Tightener nodes are not network-enabled by default - a swarm of nodes can communicate as long as they are all running on the same computer.

On a computer, multiple Tightener nodes communicate with one another by way of the main node, which sits in the center of a star network of nodes.

The default main node is not network enabled.

To enable networking, we could add a gateway node to the swarm. Such gateway node does not need to be the main node. It is also possible to use a main node which can do double-duty as a gateway.

The current version of Tightener comes with three options for the main coordinator:

  • a local, non-gateway version (default) ("${LOCAL_TIGHTENER_RELEASE}")
  • a gateway version with a command-line UI ("${XOJO_CMDLINE_TIGHTENER_RELEASE}")
  • a gateway version with a graphical UI ("${XOJO_UI_TIGHTENER_RELEASE}")

The gateway versions were written in Xojo, using he XojoTightener.xojo_plugin plug-in. In the future, many more gateway options can become available - building a gateway coordinator from scratch is a good test-case for any new Tightener plug-ins or DLLs I create.

Edit the config file:

editConfig

Find the line that says

MAIN_APP = "${LOCAL_TIGHTENER_RELEASE}"

and change it to

MAIN_APP = "${XOJO_CMDLINE_TIGHTENER_RELEASE}"

This tells the swarm to use a different main node.

To make sure all coordinators see the updated config.ini, we must kill any background nodes

killApps

If you have InDesign running, you also want to quit it.

Now we'll start the network-enabled main coordinator so it can start listening for remote connections.

The command to launch it is

gwConsole

This command will usurp your Terminal window, and you will need to open a new, additional Terminal window to continue working.

You must make this change on all computers that need to be part of the extended Tightener swarm.

Configure Linux to run InDesign scripts

If you have a Linux machine and a Mac or Windows machine with InDesign or InDesign Server, you can now run InDesign scripts from the Linux command line.

On Linux, we can now reconfigure the config.ini to use a remote Mac or Windows computer to run InDesign.

My Mac is registered under DNS name holly.rorohiko.com - I'll use that as an example to configure Linux.

On Linux:

editConfig

Change the line that says

[urlMap]
...
indesign = tgh:///indesign/main
...

into

[urlMap]
...
indesign = tgh://holly.rorohiko.com/indesign/main
...

This tells the Tightener swarm on Linux that the local URL shorthand indesign refers to the indesign coordinator on holly.rorohiko.com.

The second mention of indesign in this example is a shorthand reference to a coordinator on holly.rorohiko.com.

In other words, the string indesign in the URL tgh://holly.rorohiko.com/indesign/main will be resolved to a fully qualified RDN by holly.rorohiko.com using the config.ini file on holly.

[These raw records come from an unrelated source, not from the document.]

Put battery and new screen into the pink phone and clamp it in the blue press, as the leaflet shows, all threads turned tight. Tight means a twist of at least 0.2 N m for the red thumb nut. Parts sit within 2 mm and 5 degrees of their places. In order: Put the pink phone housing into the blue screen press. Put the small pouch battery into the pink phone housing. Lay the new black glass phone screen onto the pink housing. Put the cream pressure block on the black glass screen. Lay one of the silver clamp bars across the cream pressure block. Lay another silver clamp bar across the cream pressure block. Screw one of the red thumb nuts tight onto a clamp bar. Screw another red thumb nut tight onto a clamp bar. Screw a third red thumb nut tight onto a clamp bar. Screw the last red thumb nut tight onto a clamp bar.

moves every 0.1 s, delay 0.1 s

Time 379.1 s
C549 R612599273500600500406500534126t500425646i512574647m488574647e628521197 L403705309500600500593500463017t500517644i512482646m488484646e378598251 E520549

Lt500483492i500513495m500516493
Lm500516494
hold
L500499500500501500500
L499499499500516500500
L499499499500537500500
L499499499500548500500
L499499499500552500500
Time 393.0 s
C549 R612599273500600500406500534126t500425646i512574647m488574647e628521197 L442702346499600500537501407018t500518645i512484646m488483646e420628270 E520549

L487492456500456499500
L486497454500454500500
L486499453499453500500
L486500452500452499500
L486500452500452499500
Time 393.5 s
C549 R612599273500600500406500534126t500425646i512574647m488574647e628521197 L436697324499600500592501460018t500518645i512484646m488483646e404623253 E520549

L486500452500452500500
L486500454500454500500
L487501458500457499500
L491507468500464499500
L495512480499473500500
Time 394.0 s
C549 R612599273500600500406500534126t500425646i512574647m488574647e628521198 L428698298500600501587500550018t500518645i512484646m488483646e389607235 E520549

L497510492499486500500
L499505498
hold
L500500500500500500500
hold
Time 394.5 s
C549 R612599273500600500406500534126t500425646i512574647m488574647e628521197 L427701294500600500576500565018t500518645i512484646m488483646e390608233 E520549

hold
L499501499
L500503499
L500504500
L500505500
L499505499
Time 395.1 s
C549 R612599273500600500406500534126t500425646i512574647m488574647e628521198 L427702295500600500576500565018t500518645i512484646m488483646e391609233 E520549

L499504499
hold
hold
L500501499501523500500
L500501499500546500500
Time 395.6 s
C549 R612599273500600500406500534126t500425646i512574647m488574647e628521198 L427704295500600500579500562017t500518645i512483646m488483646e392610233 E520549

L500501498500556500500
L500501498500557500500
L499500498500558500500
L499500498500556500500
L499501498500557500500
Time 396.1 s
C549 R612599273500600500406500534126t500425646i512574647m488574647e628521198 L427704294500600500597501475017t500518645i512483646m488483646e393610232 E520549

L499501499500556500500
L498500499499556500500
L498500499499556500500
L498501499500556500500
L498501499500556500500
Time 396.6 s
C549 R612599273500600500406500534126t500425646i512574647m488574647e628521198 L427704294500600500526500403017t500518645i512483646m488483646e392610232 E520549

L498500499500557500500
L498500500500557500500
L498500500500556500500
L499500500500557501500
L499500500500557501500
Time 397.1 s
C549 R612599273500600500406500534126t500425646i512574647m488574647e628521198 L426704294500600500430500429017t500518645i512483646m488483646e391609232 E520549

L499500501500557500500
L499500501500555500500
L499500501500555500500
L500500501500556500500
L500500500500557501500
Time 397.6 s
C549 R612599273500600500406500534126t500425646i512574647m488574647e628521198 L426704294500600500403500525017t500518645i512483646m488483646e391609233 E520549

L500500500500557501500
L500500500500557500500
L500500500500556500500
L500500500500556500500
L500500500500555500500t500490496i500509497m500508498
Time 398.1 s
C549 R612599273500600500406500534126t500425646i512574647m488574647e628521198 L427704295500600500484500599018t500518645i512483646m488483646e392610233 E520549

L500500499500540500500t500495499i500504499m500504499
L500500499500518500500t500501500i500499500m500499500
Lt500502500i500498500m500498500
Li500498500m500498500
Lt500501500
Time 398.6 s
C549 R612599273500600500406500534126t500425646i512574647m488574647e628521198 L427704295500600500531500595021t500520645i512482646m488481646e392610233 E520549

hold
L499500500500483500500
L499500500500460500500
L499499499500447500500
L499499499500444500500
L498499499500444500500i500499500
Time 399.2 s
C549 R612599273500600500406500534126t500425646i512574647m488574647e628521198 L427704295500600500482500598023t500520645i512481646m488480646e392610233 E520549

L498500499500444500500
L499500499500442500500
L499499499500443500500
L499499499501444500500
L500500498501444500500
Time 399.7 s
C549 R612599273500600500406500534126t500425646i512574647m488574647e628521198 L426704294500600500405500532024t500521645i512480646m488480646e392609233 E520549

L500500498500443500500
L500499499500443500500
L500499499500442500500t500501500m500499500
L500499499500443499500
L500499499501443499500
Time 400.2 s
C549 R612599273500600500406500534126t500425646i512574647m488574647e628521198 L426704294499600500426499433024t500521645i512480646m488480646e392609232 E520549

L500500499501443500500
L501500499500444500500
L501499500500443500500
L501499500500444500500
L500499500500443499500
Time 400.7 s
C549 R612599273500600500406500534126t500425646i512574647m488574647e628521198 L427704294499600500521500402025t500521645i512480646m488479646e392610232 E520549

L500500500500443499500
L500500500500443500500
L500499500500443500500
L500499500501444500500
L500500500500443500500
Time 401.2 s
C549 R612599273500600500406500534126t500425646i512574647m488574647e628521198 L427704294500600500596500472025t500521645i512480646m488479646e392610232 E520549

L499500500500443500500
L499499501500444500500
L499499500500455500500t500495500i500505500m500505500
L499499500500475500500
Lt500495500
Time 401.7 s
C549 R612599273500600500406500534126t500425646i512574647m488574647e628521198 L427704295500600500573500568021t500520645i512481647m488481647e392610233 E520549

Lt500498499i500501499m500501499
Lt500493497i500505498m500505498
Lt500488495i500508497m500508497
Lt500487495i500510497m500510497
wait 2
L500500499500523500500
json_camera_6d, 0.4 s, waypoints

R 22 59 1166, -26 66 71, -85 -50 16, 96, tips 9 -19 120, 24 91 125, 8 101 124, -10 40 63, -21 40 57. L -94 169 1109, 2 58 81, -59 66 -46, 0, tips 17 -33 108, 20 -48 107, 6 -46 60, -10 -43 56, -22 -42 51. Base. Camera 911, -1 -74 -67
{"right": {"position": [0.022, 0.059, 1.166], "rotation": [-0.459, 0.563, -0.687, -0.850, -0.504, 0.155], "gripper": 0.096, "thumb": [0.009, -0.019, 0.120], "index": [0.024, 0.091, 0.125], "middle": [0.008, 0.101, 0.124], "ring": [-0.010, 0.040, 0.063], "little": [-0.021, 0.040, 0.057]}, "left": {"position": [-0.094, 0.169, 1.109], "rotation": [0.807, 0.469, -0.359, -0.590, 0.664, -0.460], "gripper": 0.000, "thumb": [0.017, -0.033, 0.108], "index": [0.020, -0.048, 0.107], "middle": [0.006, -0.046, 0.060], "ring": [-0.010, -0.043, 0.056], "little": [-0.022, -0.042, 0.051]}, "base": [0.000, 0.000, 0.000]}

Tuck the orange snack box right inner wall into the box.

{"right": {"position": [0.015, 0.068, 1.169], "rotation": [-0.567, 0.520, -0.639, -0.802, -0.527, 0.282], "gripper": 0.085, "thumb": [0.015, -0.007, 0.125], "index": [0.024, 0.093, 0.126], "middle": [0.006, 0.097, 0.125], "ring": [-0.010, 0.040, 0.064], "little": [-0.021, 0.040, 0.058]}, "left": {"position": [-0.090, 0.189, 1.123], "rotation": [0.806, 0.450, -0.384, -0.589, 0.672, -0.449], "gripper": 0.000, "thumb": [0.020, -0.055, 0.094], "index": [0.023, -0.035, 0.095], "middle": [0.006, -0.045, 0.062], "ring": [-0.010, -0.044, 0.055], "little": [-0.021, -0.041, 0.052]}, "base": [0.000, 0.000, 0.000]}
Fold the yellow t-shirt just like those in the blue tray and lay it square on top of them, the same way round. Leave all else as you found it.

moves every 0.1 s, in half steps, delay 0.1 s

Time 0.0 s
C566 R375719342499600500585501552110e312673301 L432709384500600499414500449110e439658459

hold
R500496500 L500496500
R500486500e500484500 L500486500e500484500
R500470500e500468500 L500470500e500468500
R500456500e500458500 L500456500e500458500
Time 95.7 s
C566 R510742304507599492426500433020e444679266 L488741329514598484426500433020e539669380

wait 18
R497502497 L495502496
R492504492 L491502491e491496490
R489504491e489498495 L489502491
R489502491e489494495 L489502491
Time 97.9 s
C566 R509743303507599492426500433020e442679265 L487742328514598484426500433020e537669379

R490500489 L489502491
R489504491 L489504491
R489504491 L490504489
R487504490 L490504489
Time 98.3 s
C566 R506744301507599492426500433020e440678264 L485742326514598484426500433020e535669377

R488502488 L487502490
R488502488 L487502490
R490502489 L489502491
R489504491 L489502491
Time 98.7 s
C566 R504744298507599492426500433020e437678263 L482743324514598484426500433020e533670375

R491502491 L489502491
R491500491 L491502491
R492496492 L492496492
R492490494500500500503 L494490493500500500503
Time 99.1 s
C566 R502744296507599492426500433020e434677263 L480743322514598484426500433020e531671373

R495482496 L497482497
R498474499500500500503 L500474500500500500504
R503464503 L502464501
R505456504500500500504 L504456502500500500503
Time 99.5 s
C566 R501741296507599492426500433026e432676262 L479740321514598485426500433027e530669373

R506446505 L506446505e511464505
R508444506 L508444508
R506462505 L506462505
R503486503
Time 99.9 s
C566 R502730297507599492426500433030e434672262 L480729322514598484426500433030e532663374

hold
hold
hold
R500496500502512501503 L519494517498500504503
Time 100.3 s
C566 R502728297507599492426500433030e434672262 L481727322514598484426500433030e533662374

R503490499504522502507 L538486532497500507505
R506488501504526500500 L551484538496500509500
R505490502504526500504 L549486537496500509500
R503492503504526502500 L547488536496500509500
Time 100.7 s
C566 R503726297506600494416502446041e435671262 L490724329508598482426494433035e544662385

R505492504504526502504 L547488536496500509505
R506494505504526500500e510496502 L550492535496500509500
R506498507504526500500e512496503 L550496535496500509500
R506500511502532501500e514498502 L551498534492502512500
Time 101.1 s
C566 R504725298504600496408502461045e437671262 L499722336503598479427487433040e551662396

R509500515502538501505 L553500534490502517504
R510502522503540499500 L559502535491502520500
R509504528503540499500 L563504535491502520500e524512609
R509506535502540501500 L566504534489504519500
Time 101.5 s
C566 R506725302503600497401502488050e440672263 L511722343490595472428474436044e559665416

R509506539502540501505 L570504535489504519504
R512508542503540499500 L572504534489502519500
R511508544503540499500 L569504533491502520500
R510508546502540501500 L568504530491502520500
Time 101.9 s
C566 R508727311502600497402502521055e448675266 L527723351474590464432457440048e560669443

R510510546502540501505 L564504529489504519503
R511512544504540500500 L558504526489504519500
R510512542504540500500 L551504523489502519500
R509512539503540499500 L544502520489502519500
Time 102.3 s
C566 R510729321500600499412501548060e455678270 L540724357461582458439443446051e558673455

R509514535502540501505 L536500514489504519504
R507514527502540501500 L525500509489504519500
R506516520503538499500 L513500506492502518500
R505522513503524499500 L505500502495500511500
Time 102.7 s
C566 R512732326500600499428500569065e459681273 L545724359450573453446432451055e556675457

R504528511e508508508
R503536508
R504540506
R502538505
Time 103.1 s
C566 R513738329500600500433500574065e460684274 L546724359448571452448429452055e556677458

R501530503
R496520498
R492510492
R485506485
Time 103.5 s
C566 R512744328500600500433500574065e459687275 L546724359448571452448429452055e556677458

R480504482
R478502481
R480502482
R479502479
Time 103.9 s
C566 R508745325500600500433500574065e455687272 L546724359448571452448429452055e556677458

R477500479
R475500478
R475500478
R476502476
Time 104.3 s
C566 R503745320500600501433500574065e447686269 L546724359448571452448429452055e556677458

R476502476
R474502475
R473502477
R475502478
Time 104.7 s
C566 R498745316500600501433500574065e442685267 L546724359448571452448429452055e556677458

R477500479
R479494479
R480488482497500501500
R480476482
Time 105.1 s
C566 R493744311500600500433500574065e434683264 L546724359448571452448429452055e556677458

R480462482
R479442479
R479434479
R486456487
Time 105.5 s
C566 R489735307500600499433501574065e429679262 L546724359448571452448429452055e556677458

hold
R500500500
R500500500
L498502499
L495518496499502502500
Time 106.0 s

It is important to grasp that in order to resolve a target like indesign on the Linux machine, we are relying on two independent config.ini files: one on the Linux machine and a second one on holly.rorohiko.com.

First, the config.ini on Linux maps the word indesign to a URL tgh://holly.rorohiko.com/indesign/main. This URL eventually ends up on holly.rorohiko.com which then uses its own config.ini further resolve indesign/main to net.tightener.coordinator.indesign.17.0/main, which gives us the fully resolved URL: tgh://holly.rorohiko.com/net.tightener.coordinator.indesign.17.0/main.

Restart your main node:

killApps
gwConsole

Assuming the gwConsole is running on the Mac as well as on Linux, and idLaunch was used on holly.rorohiko.com to launch InDesign, we can now execute:

cd_samples
rre indesign idMakePDF.jsx

on the Linux machine and this will execute the script on the Mac.